諸説あるも、やはり北海道が確立した味。
チルドを含めたテーブルミートとしてのラム肉が、ここ数年ジンギスカンブームなどもあり、少しずつ定着してきています。ジンギスカン=北海道というのは、観光的にもうれしいことではありますが、ジンギスカン=ラムと勘違いされていることには困ったものです。
本当にラム肉?
ラムというのは、生まれて1年未満のものをいい、マトンは2年以上生育された羊肉のことです。ちなみに、1年以上2年未満のものをホゲットと言います。ホゲットなんてほとんどの方が聞いたこともないでしょうし、消費のほとんどを輸入に頼っている事実の中で、ホゲットなんてほとんど輸入されていませんし、ラムも同様です。
つまり、日本人のほとんどはラム肉を食べたことがありません。欧米でのラム肉の扱いは高級なもので、宗教的な制約をされていないために、世界でもっとも消費されている肉でもあります。

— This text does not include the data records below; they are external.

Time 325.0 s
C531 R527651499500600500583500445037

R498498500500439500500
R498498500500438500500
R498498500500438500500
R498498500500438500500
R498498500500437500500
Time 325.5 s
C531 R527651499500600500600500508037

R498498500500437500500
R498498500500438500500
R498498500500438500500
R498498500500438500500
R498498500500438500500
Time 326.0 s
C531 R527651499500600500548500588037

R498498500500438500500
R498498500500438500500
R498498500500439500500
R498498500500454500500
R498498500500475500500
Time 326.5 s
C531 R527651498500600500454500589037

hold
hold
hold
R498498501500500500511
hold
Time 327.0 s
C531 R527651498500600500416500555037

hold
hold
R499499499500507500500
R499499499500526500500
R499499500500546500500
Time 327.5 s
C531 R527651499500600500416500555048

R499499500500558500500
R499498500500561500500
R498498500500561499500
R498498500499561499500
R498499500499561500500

在日の欧米人に「ラムを食べませんか」と質問しようものなら、「本物のラムは食べたいが、一体どこで売っているんだい。」と切り返される、お寒い状況です。
他の肉類と決定的に違う点は、その他の肉が酵素分解という熟成を経なければ美味しくならないのに対して、羊肉を美味しく食べるには鮮度が大切です。鮮度の良いラムのステーキを食べたら、その香り高い味に驚くことになります。しかし、鮮度劣化のスピードが早いのが、また羊肉の特徴でもあります。

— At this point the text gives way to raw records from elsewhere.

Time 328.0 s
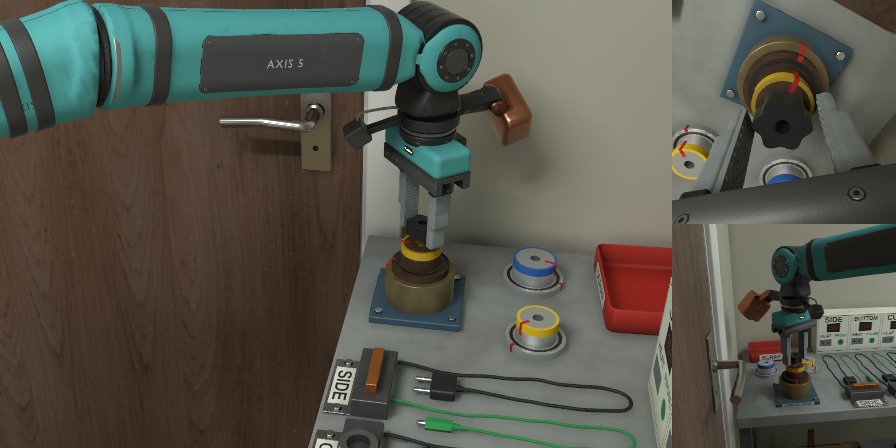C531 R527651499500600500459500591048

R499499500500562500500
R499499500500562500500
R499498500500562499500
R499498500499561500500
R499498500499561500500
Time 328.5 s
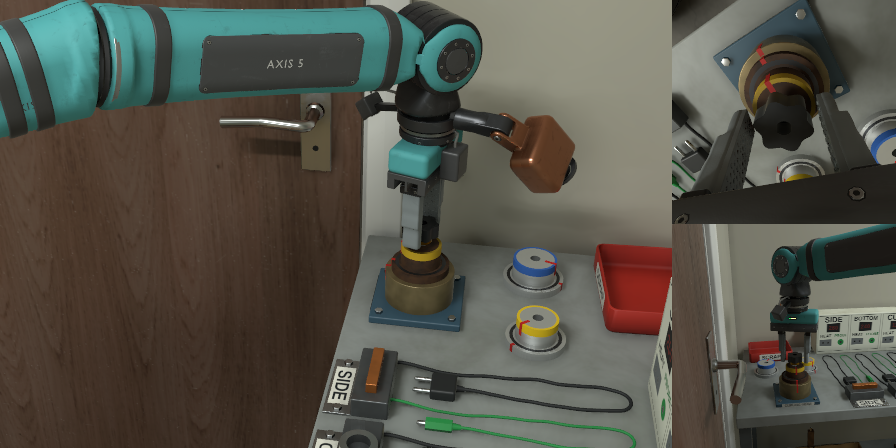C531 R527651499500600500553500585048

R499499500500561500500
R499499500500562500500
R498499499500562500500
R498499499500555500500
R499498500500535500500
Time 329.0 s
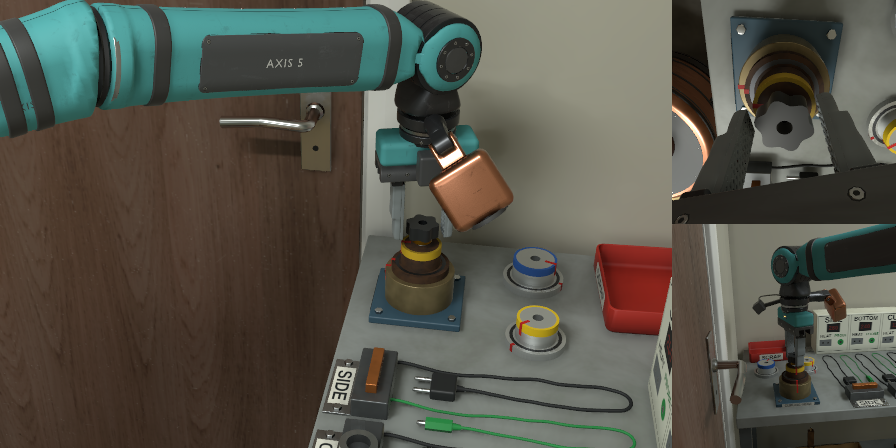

どのくらい鮮度劣化が早いかと言いますと、朝、ラムのブロック肉からステーキ用の切り身を取ったとします。その日のうちに食べれば美味しく頂けます。しかし、翌日には香り高い美味しさを味わうことは出来ないでしょう。さらに1日たつと、美味しさは完全に姿を消し、マトンのあの臭みが出てしまいます。これを「ラムがマトン化する」と言います。ラム肉の脂肪というのは、鮮度が落ちると、マトンの臭みがどんどん出てきます。